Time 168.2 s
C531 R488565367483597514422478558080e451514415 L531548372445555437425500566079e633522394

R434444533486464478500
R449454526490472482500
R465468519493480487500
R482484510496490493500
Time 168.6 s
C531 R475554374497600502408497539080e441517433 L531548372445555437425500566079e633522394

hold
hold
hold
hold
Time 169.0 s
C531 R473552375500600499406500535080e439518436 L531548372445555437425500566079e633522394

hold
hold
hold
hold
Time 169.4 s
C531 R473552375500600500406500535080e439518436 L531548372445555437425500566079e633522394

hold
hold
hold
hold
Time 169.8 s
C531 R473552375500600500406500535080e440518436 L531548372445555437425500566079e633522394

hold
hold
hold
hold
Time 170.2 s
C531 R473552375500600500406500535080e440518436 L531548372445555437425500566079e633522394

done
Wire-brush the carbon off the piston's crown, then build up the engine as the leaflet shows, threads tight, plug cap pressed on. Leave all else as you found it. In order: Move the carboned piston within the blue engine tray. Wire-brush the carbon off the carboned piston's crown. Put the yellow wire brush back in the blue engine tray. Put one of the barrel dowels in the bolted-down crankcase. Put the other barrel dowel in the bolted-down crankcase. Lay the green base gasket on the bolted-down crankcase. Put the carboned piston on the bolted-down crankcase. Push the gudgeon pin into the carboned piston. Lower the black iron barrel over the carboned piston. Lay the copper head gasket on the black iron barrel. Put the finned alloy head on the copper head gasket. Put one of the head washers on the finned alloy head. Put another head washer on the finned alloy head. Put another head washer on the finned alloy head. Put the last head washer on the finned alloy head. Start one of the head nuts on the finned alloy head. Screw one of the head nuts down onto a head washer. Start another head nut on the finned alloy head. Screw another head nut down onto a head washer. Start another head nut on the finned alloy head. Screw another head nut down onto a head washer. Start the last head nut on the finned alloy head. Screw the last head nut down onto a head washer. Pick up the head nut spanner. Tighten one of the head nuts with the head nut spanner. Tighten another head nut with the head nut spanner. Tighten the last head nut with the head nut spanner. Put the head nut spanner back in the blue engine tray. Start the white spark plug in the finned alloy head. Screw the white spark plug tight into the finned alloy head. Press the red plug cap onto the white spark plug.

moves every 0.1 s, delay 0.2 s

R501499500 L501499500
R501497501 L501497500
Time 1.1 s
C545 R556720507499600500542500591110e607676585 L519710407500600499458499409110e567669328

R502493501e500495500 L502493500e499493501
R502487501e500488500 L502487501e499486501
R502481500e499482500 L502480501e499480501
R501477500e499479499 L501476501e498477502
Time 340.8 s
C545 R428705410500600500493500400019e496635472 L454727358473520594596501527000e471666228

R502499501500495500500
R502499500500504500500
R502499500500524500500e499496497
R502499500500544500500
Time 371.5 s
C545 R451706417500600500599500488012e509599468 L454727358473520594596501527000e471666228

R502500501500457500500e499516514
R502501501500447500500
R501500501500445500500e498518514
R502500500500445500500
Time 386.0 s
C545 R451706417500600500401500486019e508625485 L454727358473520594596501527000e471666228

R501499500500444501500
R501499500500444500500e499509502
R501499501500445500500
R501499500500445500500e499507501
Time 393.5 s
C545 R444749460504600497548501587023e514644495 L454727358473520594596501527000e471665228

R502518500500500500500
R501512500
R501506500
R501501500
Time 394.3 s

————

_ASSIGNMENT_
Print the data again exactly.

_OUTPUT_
Time 168.2 s
C531 R488565367483597514422478558080e451514415 L531548372445555437425500566079e633522394

R434444533486464478500
R449454526490472482500
R465468519493480487500
R482484510496490493500
Time 168.6 s
C531 R475554374497600502408497539080e441517433 L531548372445555437425500566079e633522394

hold
hold
hold
hold
Time 169.0 s
C531 R473552375500600499406500535080e439518436 L531548372445555437425500566079e633522394

hold
hold
hold
hold
Time 169.4 s
C531 R473552375500600500406500535080e439518436 L531548372445555437425500566079e633522394

hold
hold
hold
hold
Time 169.8 s
C531 R473552375500600500406500535080e440518436 L531548372445555437425500566079e633522394

hold
hold
hold
hold
Time 170.2 s
C531 R473552375500600500406500535080e440518436 L531548372445555437425500566079e633522394

done
Wire-brush the carbon off the piston's crown, then build up the engine as the leaflet shows, threads tight, plug cap pressed on. Leave all else as you found it. In order: Move the carboned piston within the blue engine tray. Wire-brush the carbon off the carboned piston's crown. Put the yellow wire brush back in the blue engine tray. Put one of the barrel dowels in the bolted-down crankcase. Put the other barrel dowel in the bolted-down crankcase. Lay the green base gasket on the bolted-down crankcase. Put the carboned piston on the bolted-down crankcase. Push the gudgeon pin into the carboned piston. Lower the black iron barrel over the carboned piston. Lay the copper head gasket on the black iron barrel. Put the finned alloy head on the copper head gasket. Put one of the head washers on the finned alloy head. Put another head washer on the finned alloy head. Put another head washer on the finned alloy head. Put the last head washer on the finned alloy head. Start one of the head nuts on the finned alloy head. Screw one of the head nuts down onto a head washer. Start another head nut on the finned alloy head. Screw another head nut down onto a head washer. Start another head nut on the finned alloy head. Screw another head nut down onto a head washer. Start the last head nut on the finned alloy head. Screw the last head nut down onto a head washer. Pick up the head nut spanner. Tighten one of the head nuts with the head nut spanner. Tighten another head nut with the head nut spanner. Tighten the last head nut with the head nut spanner. Put the head nut spanner back in the blue engine tray. Start the white spark plug in the finned alloy head. Screw the white spark plug tight into the finned alloy head. Press the red plug cap onto the white spark plug.

moves every 0.1 s, delay 0.2 s

R501499500 L501499500
R501497501 L501497500
Time 1.1 s
C545 R556720507499600500542500591110e607676585 L519710407500600499458499409110e567669328

R502493501e500495500 L502493500e499493501
R502487501e500488500 L502487501e499486501
R502481500e499482500 L502480501e499480501
R501477500e499479499 L501476501e498477502
Time 340.8 s
C545 R428705410500600500493500400019e496635472 L454727358473520594596501527000e471666228

R502499501500495500500
R502499500500504500500
R502499500500524500500e499496497
R502499500500544500500
Time 371.5 s
C545 R451706417500600500599500488012e509599468 L454727358473520594596501527000e471666228

R502500501500457500500e499516514
R502501501500447500500
R501500501500445500500e498518514
R502500500500445500500
Time 386.0 s
C545 R451706417500600500401500486019e508625485 L454727358473520594596501527000e471666228

R501499500500444501500
R501499500500444500500e499509502
R501499501500445500500
R501499500500445500500e499507501
Time 393.5 s
C545 R444749460504600497548501587023e514644495 L454727358473520594596501527000e471665228

R502518500500500500500
R501512500
R501506500
R501501500
Time 394.3 s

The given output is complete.